For larger numbers, it is easier to use exponents for the place values. Example B: … The 4 is in the thousandths place, so multiplying by 10-3 (1/1000).

Question 4.
Find out the place(RBSESolutions.com)value of 6 and 2 in the following numbers –
(i) 28506
(ii) 36265
(iii) 52266
(iv) 69242
(v) 82563
Solution.
(i) 28506 in
Place value of 6 = 6
Place value of 2 = 20000

(ii) 36265 in
Place value of 6 = 6000
Again Place value of 6 = 60
Place value of 2 = 200

(iii) 52266 in
Place value of 6 = 60
Again Place value of 6 = 6
Place value of2 = 2000
Again Place value of = 200

(iv) 69242 in
Place value of 6 = 60000
Place value of 2 = 200
AgainPlance value of 2 = 2

(v) 82563 in
Place value of 6 = 60
Place value of 2 = 2000

Question 5.
Mark the right symbol (<, >, =) between the given numbers
(i) 2979 ………….. 2932
(ii) 5423 ………….. 5432
(iii) 8952 ………….. 8952
(iv) 6850 ………….. 6852
(v) 3675 ………….. 3675
(vi) 9821 ………….. 9799
Solution.
(i) 2979 > 2932
(ii) 5423 < 5432
(iii) 8952 = 8952
(iv) 6850 < 6852
(v) 3675 = 3675
(vi) 9821 > 9799

Question 6.
Write the following(RBSESolutions.com)numbers in ascending order –
(i) 26886, 37725, 30840, 25975, 40021
(ii) 59307, 53907, 59703, 57039, 57903
(iii) 74443, 74434, 74344, 77444, 77555
Solution.
(i) 25975, 26886, 30840, 37725, 40021
(ii) 53907, 57039, 57903, 59307, 59703
(iii) 74344, 74434, 74443, 77444, 77555

Question 7.
Write the following numbers in descending order-
(i) 41525, 51425, 34152, 42325, 50925
(ii) 86067, 81316, 85032, 82511, 81154
(iii) 76543, 73456, 74356, 76435, 74653
Solution.
(i) 51425, 50925, 42325, 41525, 34152
(ii) 86067, 85032, 82511, 81316, 81154
(iii) 76543, 76435, 74653, 74356, 73456

We hope the RBSE Solutions for Class 5 Maths Chapter 1 Numbers Ex 1.1 will help you. If you have any query regarding Rajasthan Board RBSE Class 5 Maths Chapter 1 Numbers Exercise 1.1, drop a comment below and we will get back to you at the earliest.

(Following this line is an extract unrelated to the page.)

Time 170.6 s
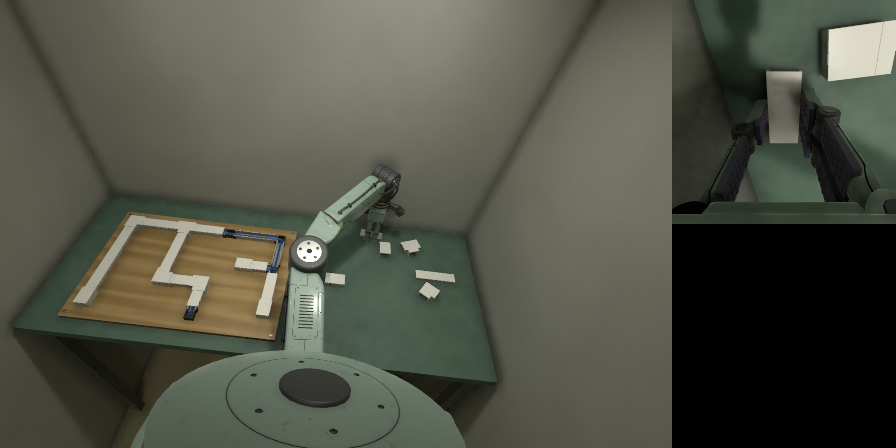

RBSE Solutions for Class 5 Maths Chapter 2 Addition and Subtraction In Text Exercise

June 2, 2022 by Fazal Leave a Comment

RBSE Solutions for Class 5 Maths Chapter 2 Addition and Subtraction In Text Exercise is part of RBSE Solutions for Class 5 Maths. Here we have given Rajasthan Board RBSE Class 5 Maths Chapter 2 Addition and Subtraction In Text Exercise.

Board	RBSE
Textbook	SIERT, Rajasthan
Class	Class 5
Subject	Maths
Chapter	Chapter 2
Chapter Name	Addition and Subtraction
Exercise	In Text Exercise
Number of Questions	14
Category	RBSE Solutions

Rajasthan Board RBSE Class 5 Maths Chapter 2 Addition and Subtraction In Text Exercise

Page No. 7

Solve :

Question 6.
580 + 27 + 306 = …………
Solution.
9133

1/32 to Decimals are a set of numbers lying between integers on a number line.

Question 7.
473 – 296 = …………
Solution.
177

Question 8.
364+67 – 199 = 431 – 199 = …………
Solution.
232

Question 9.
37 – 15 + 10 = 47 – 15 = …………
Solution.
32

Question 10.
185 boys and 162 girls are studying in Government(RBSESolutions.com)Higher Secondary School, Udliyas. What is the total number of students studying ¡n this school?
Solution.

Question 11.
In a garden 255 roses, 156 marigold, 178 Jasmine(RBSESolutions.com)plants are there. What is the total number of flowering plants ?
Solution.

Question 12.
Gita’s father is at the mart to sell pots. This(RBSESolutions.com)time her father built 523 pots, of which 484 were sold out. Then how many pots are left unsold ?
Solution.

Question 13.
Do addition and(RBSESolutions.com)subtraction with Indian numbers.

Solution:

Page No. 8

Practice

Solution.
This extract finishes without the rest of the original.